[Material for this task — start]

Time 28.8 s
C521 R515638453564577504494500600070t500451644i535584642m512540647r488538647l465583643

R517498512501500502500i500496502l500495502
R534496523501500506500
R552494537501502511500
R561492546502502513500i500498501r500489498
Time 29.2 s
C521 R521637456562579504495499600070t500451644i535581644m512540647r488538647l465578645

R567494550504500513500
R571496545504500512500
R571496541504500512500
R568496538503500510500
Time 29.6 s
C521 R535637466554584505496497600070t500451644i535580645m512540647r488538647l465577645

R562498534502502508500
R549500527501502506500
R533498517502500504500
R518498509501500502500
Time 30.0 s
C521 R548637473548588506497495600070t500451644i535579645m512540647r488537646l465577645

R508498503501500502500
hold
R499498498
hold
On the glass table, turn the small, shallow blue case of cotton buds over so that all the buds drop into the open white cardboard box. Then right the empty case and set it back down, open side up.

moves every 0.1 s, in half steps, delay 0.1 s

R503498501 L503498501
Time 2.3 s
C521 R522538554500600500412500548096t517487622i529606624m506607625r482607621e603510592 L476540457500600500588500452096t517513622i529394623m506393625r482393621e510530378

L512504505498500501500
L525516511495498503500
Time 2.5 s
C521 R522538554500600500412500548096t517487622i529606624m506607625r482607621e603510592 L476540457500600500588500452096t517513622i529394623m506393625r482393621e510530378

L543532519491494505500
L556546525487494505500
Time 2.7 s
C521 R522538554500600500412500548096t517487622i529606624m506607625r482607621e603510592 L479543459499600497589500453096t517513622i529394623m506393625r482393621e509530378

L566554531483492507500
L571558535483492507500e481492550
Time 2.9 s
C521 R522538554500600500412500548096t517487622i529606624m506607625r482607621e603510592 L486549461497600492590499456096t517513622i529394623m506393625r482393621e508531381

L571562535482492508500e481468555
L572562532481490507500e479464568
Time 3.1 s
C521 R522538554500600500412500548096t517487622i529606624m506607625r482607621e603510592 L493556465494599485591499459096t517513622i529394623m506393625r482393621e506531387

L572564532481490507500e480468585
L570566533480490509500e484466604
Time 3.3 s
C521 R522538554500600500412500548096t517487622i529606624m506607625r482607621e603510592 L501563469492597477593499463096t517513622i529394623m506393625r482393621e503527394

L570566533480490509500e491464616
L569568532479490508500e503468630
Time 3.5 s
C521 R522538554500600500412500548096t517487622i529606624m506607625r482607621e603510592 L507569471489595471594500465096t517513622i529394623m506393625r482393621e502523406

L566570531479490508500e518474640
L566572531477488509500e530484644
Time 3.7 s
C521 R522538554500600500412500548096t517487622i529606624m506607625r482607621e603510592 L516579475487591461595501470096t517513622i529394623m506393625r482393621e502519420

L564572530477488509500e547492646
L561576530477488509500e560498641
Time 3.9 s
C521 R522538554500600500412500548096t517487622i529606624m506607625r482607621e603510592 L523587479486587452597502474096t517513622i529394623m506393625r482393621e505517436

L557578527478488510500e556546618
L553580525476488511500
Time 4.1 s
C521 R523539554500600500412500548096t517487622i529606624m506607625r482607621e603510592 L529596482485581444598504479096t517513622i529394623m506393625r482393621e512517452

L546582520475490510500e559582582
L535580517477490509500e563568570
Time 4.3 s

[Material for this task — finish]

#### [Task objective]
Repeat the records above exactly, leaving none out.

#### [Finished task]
Time 28.8 s
C521 R515638453564577504494500600070t500451644i535584642m512540647r488538647l465583643

R517498512501500502500i500496502l500495502
R534496523501500506500
R552494537501502511500
R561492546502502513500i500498501r500489498
Time 29.2 s
C521 R521637456562579504495499600070t500451644i535581644m512540647r488538647l465578645

R567494550504500513500
R571496545504500512500
R571496541504500512500
R568496538503500510500
Time 29.6 s
C521 R535637466554584505496497600070t500451644i535580645m512540647r488538647l465577645

R562498534502502508500
R549500527501502506500
R533498517502500504500
R518498509501500502500
Time 30.0 s
C521 R548637473548588506497495600070t500451644i535579645m512540647r488537646l465577645

R508498503501500502500
hold
R499498498
hold
On the glass table, turn the small, shallow blue case of cotton buds over so that all the buds drop into the open white cardboard box. Then right the empty case and set it back down, open side up.

moves every 0.1 s, in half steps, delay 0.1 s

R503498501 L503498501
Time 2.3 s
C521 R522538554500600500412500548096t517487622i529606624m506607625r482607621e603510592 L476540457500600500588500452096t517513622i529394623m506393625r482393621e510530378

L512504505498500501500
L525516511495498503500
Time 2.5 s
C521 R522538554500600500412500548096t517487622i529606624m506607625r482607621e603510592 L476540457500600500588500452096t517513622i529394623m506393625r482393621e510530378

L543532519491494505500
L556546525487494505500
Time 2.7 s
C521 R522538554500600500412500548096t517487622i529606624m506607625r482607621e603510592 L479543459499600497589500453096t517513622i529394623m506393625r482393621e509530378

L566554531483492507500
L571558535483492507500e481492550
Time 2.9 s
C521 R522538554500600500412500548096t517487622i529606624m506607625r482607621e603510592 L486549461497600492590499456096t517513622i529394623m506393625r482393621e508531381

L571562535482492508500e481468555
L572562532481490507500e479464568
Time 3.1 s
C521 R522538554500600500412500548096t517487622i529606624m506607625r482607621e603510592 L493556465494599485591499459096t517513622i529394623m506393625r482393621e506531387

L572564532481490507500e480468585
L570566533480490509500e484466604
Time 3.3 s
C521 R522538554500600500412500548096t517487622i529606624m506607625r482607621e603510592 L501563469492597477593499463096t517513622i529394623m506393625r482393621e503527394

L570566533480490509500e491464616
L569568532479490508500e503468630
Time 3.5 s
C521 R522538554500600500412500548096t517487622i529606624m506607625r482607621e603510592 L507569471489595471594500465096t517513622i529394623m506393625r482393621e502523406

L566570531479490508500e518474640
L566572531477488509500e530484644
Time 3.7 s
C521 R522538554500600500412500548096t517487622i529606624m506607625r482607621e603510592 L516579475487591461595501470096t517513622i529394623m506393625r482393621e502519420

L564572530477488509500e547492646
L561576530477488509500e560498641
Time 3.9 s
C521 R522538554500600500412500548096t517487622i529606624m506607625r482607621e603510592 L523587479486587452597502474096t517513622i529394623m506393625r482393621e505517436

L557578527478488510500e556546618
L553580525476488511500
Time 4.1 s
C521 R523539554500600500412500548096t517487622i529606624m506607625r482607621e603510592 L529596482485581444598504479096t517513622i529394623m506393625r482393621e512517452

L546582520475490510500e559582582
L535580517477490509500e563568570
Time 4.3 s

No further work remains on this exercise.